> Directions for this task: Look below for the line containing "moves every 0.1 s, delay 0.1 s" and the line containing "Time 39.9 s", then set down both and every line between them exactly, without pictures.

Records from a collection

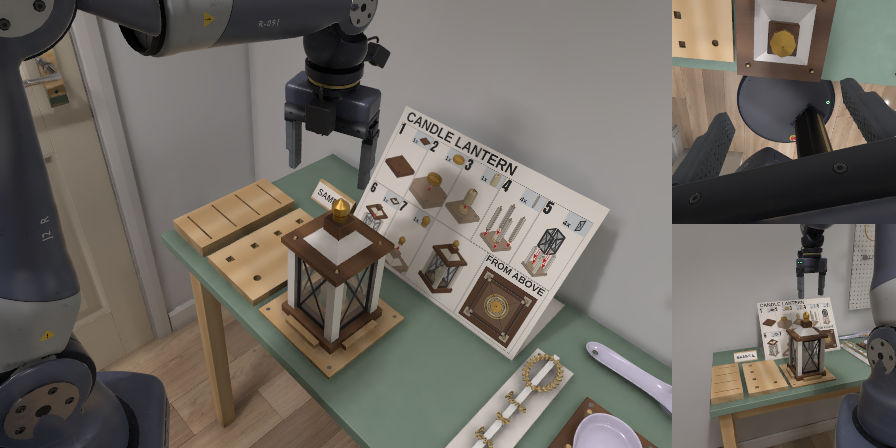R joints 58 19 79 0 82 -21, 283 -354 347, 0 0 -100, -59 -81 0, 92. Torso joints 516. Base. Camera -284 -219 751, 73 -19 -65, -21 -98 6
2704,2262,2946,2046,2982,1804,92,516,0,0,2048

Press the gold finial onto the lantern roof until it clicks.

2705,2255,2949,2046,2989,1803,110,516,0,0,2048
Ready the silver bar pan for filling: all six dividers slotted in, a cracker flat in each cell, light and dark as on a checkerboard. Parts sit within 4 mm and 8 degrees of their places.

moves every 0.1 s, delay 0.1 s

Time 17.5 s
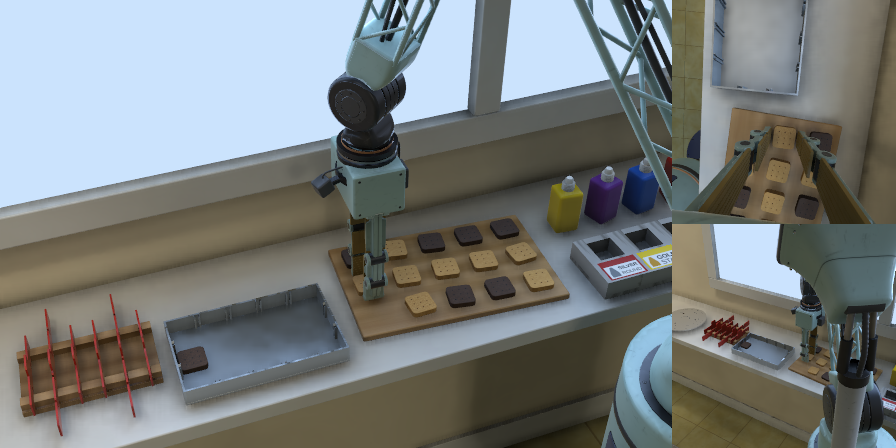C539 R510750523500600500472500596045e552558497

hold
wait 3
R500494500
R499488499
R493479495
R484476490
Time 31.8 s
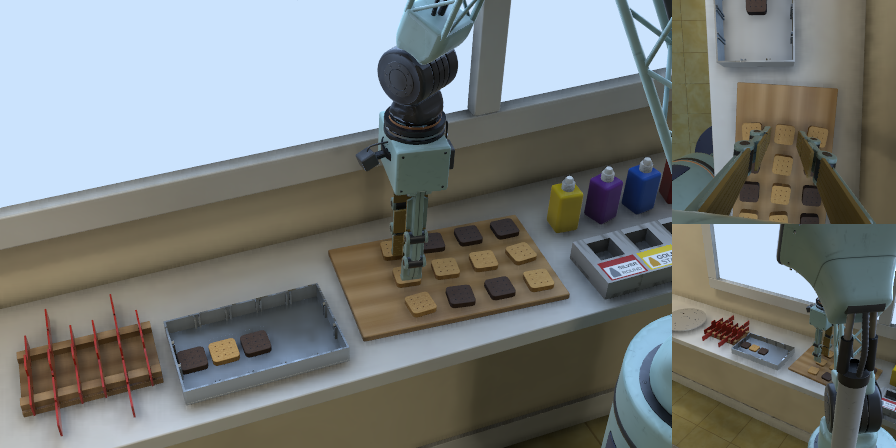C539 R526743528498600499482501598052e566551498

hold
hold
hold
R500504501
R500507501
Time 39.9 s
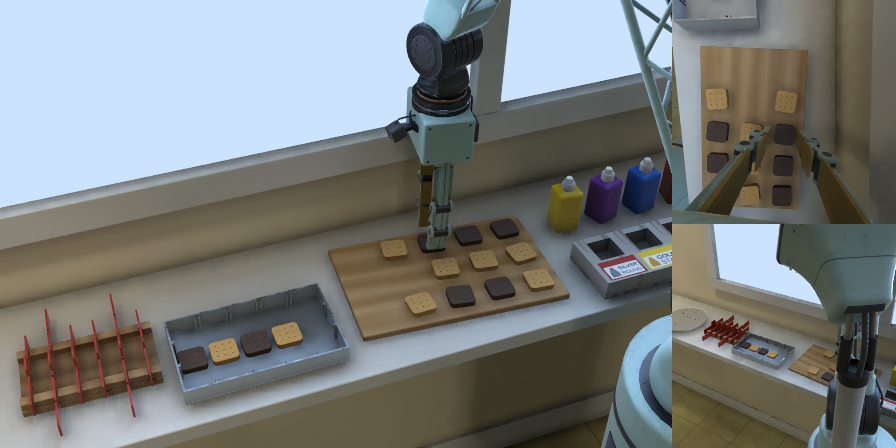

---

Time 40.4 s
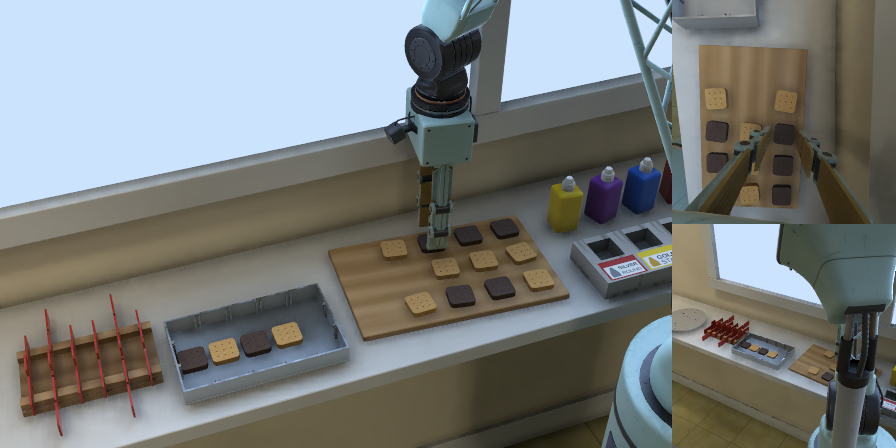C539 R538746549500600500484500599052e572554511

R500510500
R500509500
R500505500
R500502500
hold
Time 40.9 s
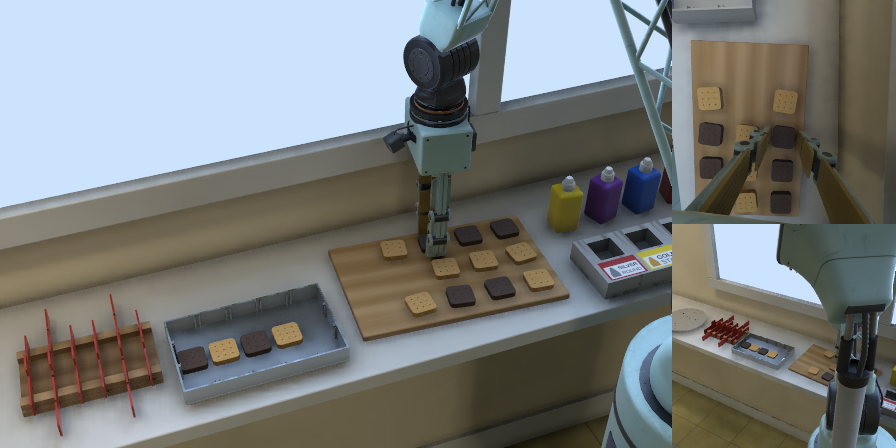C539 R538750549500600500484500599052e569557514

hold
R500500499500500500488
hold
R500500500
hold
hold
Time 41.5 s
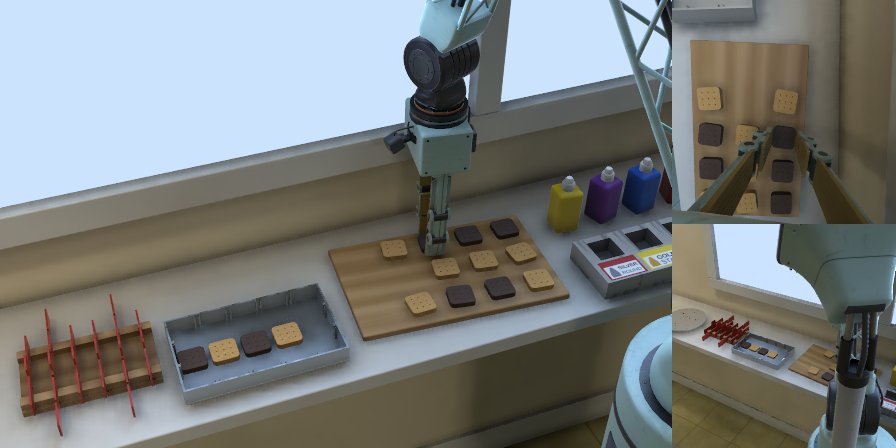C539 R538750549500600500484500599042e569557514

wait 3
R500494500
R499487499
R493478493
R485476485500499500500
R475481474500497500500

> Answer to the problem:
moves every 0.1 s, delay 0.1 s

Time 17.5 s
C539 R510750523500600500472500596045e552558497

hold
wait 3
R500494500
R499488499
R493479495
R484476490
Time 31.8 s
C539 R526743528498600499482501598052e566551498

hold
hold
hold
R500504501
R500507501
Time 39.9 s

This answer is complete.